Health and Family Services Cabinet
Tuition Waiver Gives Adoptive Families a Financial Boost
FRANKFORT, Ky. (Nov. 30, 2006) – Foster parents Virginia and Glenn Reynolds were sure they would never adopt, even after they fell in love with their foster child, Christina, eight years ago.
Virginia Reynolds said Christina “was definitely going to stay with us whether we adopted her or not.” As a foster child bound for college, Christina qualified for tuition assistance to Kentucky schools. But the family didn’t think that help was an option for adopted children.
“We had to do what we thought would be most beneficial for her,” Reynolds said.
The choice became clearer to the Mercer County couple, who has fostered more than 70 kids since 1986, when they learned about the adoption tuition assistance benefit, a state subsidy that pays for tuition to in-state public colleges or technical schools.
“We didn’t think we could afford to send her to college,” without the waiver, Reynolds said. “That was the only hesitation we had.” Learning that the waiver is available for adoptive children was a blessing, she said.
Now Christina, adopted in 2003, is an 18-year-old freshman studying social work at Western Kentucky University. The Reynoldses are one of many Kentucky families whose adopted children have qualified for the waiver, made possible through a law enacted in 2001 from a bill sponsored by Rep. Steve Nunn, R-Glasgow.
The Kentucky Cabinet for Health and Family Services, which administers the benefit, has been promoting adoption during November, proclaimed Adoption Awareness Month by Governor Ernie Fletcher.
Cabinet Secretary Mark D. Birdwhistell said the waiver changes lives.
“Not only does it give children an opportunity for further education, but it may also encourage more families to adopt,” he said.
Governor Fletcher said the tuition waiver is an important benefit to adoptive families.
“All parents want to be able to give their children every possible opportunity,” he said. “With this benefit, adoptive parents have help to make higher education a reality for their children.”
The benefit waives tuition and mandatory student fees for eligible adopted children at public postsecondary institutions, including schools in the Kentucky Community and Technical College System. Students must complete an application for financial aid, and the amount of a waiver is reduced by the amount of any aid or other assistance, excluding loans.
Applying for the assistance is simple, Reynolds said.
“Christina did it all online,” she said. “Now we know what to do when our (adopted) daughter, Ashley, prepares for college in a few years.”
Mike Grimes, manager for the cabinet’s Adoption Services Branch, said families thinking about adoption have access to several other forms of assistance, like subsidies, training and mentoring groups. Parents need to know they don’t have to go it alone once they make a commitment to adopt, he said.
"There is a whole support network for adoptive families,” he said. “Not only does the state do its part to sustain adoptive families through benefits like tuition assistance and reimbursements, but also members of the adoption community are very active and helpful to one another.”
Barbara and Glen Gollihue’s two adopted children, Becci and Darren, both 21, used the waiver. Darren attended Morehead State University for one year, and Becci went to cosmetology school for two years, receiving her certification last year. She’ll get her master’s certification next month.
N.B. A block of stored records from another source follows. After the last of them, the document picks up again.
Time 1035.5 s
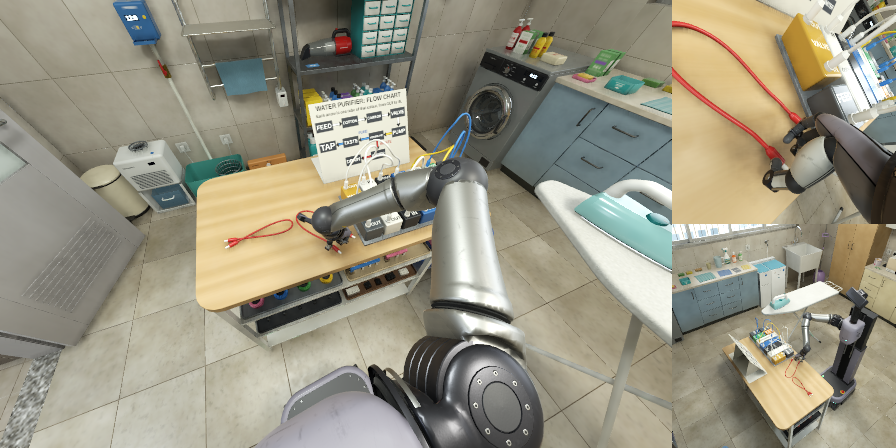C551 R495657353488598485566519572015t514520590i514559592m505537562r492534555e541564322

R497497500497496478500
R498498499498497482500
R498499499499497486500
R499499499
“Becci’s heart is in social work,” Barbara Gollihue said. “She is thinking about going back to school part time to get some of her basic credits.”
Becci could take advantage of the waiver again. Students may be eligible for the tuition waiver for up to four years after high school graduation, or up to five years after being admitted to a college or post-secondary school.
Grimes said the tuition waiver is a boon for parents who are considering adopting teens and think they may not have time to save for college, or for families with two or more children close in age.
Donna Morton, administrator of the cabinet’s Bridges of Hope Neighborhood Place in Louisville, and her former husband have three children. Rick, 25, and John, 21, are adopted. Rick is on a break from school, and John attends Jefferson Community College and will transfer to the University of Louisville.
“The waiver was a tremendous help for us,” Morton said. Two children headed for college at the same time, coupled with her ex-husband’s recent medical problems meant the family could have faced a financial strain.
Morton said many of the families who visit her Neighborhood Place have children who may also benefit from the tuition assistance program.
“We’re often so concerned about getting children to school in the lower grades, but this waiver emphasizes the importance of giving kids an opportunity for higher education,” she said.